Three byooodies masterfully looped on hooks
            cast to the other side of the pool
                        gently drawn into the depths.
All we can hear above the sweep of water
is Jack’s breath moving in and out
as he keeps a finger on the line,
            studies it out there where it disappears
…we do the same,
             hoping to know as Jack does
what is water nibbling
            and what the mouth of a fish.
The silence is big
            but doesn’t last long
because those loopy night crawlers do their jobs.
The fish go right out of their minds
            and into our hands
dancing from dark water
            --brookies, browns and rainbows--
their brilliant little brains
            overcome.
Jack says, “Byooodie,”
            and Jackie says, “Byooodie,”
                                    and I say, “Byooodie”
            over and over again.
A single word never felt so good
shooting from the lip.
We get to do a lot of
byooodie-shooting
            this morning.
           
            Jack is our man.
We are his boys
as we learn
to not just toss the fish in our creels.
No, he tells us a real man doesn’t want animals to hurt
and shows us the two-fingered
            neck-snap
that takes them from misery and fear
            in only a second.
Jackie and I study their eyes and actually
see the life shiver and swim
            out of them
                        straight on up to the rivers of heaven.

Time
        has been snagged
                       somewhere on an old log
back upstream
near the tree-tall men
until Jack Bacon whispers, “We’ve got our limit.”
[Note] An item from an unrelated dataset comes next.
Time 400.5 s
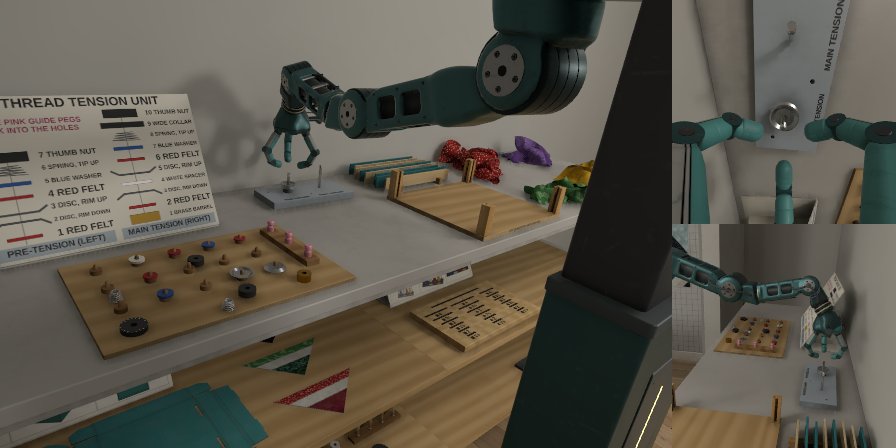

            Jackie and I are stunned
to be dropped so suddenly
            back into the ticking world.
In silence
            we tear open brown paper bags
and chomp down baloney
            and peanut butter and jelly,
wiping our mouths
with the backs of our hands like Jack.
We gaze at the river
where it disappears around a bend,
wondering what secrets hold their mouths shut
            down there
…yet, we stay silent
as Jack rises with his deep eyes on us
letting us know it’s time to go,
silent still
as we begin the journey           back up stream.

            Jack Bacon is our man
and we are his boys
--taller than when we got here
            what seems like a week ago now
before the secrets came out
            and the wisdom came in.
We pass the same few men,
then more and more,
hearing them curse the hatchery
for not putting enough fish in the river,
…still silent
            as we stride up the final slope to the car
and get in with our heavy creels.
Then and only then, Jack speaks.
            “You boys remember this.
Most of these fishermen are too damn lazy
to walk more than half-a-mile from the bridge.
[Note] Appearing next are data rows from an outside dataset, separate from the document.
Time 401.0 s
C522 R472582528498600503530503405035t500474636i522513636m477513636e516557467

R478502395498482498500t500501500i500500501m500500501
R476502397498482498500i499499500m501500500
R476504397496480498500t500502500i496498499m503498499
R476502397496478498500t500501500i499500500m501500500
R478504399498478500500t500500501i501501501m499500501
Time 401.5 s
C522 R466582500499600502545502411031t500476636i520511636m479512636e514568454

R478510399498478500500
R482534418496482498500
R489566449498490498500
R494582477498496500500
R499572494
It’s the same on every trout stream.
It’s the same in life.
So you remember. You remember to keep going
till they thin out and you find your own place.
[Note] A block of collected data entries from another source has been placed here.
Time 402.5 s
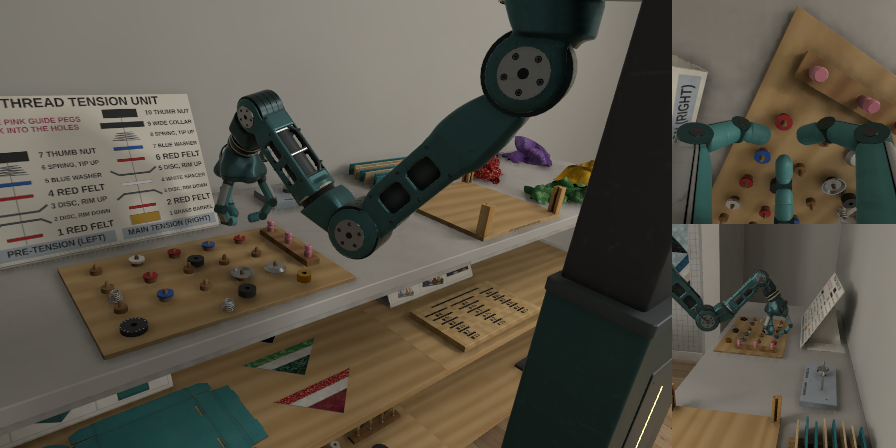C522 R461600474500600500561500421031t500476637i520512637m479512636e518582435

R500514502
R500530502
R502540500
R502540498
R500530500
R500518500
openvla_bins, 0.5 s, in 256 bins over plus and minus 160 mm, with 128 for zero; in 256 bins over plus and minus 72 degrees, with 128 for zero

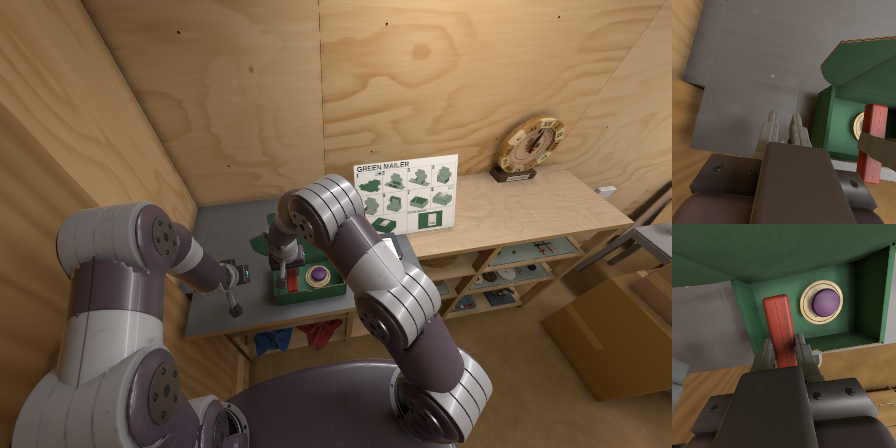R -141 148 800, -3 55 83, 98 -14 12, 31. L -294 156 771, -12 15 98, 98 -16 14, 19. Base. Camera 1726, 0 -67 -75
That’s where the fish will be.
            That’s where there’s treasure.”

            This is the day Jack Bacon
is our priest
and Jackie and I his devoted,
leaning against each other
in the back seat
dreaming in the humming car
         dreaming of the humming stars
                      across the realm of Orion
                                    homeward…
                                        homeward…to manhood.